Intelligence denizens are current day masters of the narrative. The heading of a recent article - 'The Enduring Threat' - by the earlier intelligence chief - who was also national security adviser - raised expectations of a possible reference to the ongoing arrests by Maharashtra's Anti-Terror Squad of saffronite terrorists. However, it turned out instead to be all about Islamic State (IS) and, how it, though roundly beaten, continues as a threat. Given that the IS is history and history on-the-make in the tradition of Hemant Karkare closer home is ignored thus, the question emerges as to the lengths the intelligence community will go in putting out diversionary narratives. It bears recall that though reportedly a Gandhi family favourite, the vilification of Muslims and the ascendance of then chief minister Modi as the savior of Hindus - after the killings of alleged terrorists out to get Mr. Modi - began in his tenure as national security adviser. 

There are two consequences of the discussion above. One is the higher profile of the intelligence lobby is at the cost of that of the ministries - home, foreign and defence - and the military. This makes the national security system go awry. In a change-over early this year, a RAW hand was appointed deputy national security adviser. His last appointment was in the secretariat as the resident Pakistan watcher, no doubt leading up to aggravating the hardline on Pakistan. As an afterthought a diplomat has recently been added as a second deputy. The imbalance is reflected at the ministerial level. The defence minister is a novice and double hatted as a party spokesperson. Her latest episode was on national television in a face off with a Karnataka minister. The foreign minister has been ill for most of her tenure, as has been the finance minister. The home minister appears to have his heart in the right place but has no muscle. Thus, there is little ballast in the other national security relevant institutions. 

The second more grievous underside is in the fact that the cultural nationalists - as seen above - have the run of intelligence services. The Pakistan obsession of the intelligence fraternity and the fixation with India's minority, its Muslims, of the Hindutvavadis, makes for a coming together in a shared, symbiotic relationship. It cannot be said with any surety that the Hindutva brigade is one that has taken over the intelligence lobby. It is well nigh possible that the intelligence community has opened itself to such a take-over. This ideological disposition of the intelligence community perhaps stems from their four-decade long cloak-and-dagger game with the ISI. The ISI has evidently been more successful than credited so far. It appears to have instigated a make-over of India in the Pakistani image, engineering a right-wing reset of democratic and plural India into a Hindu-Pakistan. 

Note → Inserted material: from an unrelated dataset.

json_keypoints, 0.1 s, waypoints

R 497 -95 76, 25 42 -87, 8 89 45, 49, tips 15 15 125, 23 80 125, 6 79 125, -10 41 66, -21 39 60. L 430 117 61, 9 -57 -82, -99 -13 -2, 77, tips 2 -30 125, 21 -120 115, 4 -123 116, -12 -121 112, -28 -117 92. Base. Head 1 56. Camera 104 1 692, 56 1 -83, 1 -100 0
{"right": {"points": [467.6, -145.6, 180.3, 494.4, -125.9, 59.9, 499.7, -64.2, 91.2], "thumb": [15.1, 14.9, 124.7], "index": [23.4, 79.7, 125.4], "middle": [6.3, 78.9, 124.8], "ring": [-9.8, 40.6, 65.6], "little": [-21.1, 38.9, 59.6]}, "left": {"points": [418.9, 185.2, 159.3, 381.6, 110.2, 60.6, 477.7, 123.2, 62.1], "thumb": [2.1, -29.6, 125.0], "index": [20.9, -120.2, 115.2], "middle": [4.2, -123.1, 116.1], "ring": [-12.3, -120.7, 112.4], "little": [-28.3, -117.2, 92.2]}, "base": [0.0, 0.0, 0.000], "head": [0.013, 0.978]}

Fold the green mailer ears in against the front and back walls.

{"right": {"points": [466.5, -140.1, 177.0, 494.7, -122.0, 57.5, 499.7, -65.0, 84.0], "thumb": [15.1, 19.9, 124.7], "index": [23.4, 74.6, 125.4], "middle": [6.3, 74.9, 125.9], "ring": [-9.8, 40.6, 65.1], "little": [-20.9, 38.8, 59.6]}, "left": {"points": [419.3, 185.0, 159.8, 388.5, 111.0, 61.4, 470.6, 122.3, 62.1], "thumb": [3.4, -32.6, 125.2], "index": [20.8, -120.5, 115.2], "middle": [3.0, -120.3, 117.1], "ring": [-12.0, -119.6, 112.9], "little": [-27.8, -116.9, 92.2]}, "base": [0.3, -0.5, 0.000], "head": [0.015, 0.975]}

A roll back will have to await next elections. In the interim, the intelligence card will recur in the runup to national elections. The corralling of urban naxals is but a beginning. With minorities already cornered by lynch mobs; civil society cowed by a compliant-police; institutions such as universities hollowed out; the common man bruised by demonetization and job scarcity; and dissent murdered by right wing goon squads, it would appear that this may not be necessary. But if all at hand is a hammer, every problem will appear a nail. The ultimate infliction on democracy is the alliance between the intelligence instrument and an ideology.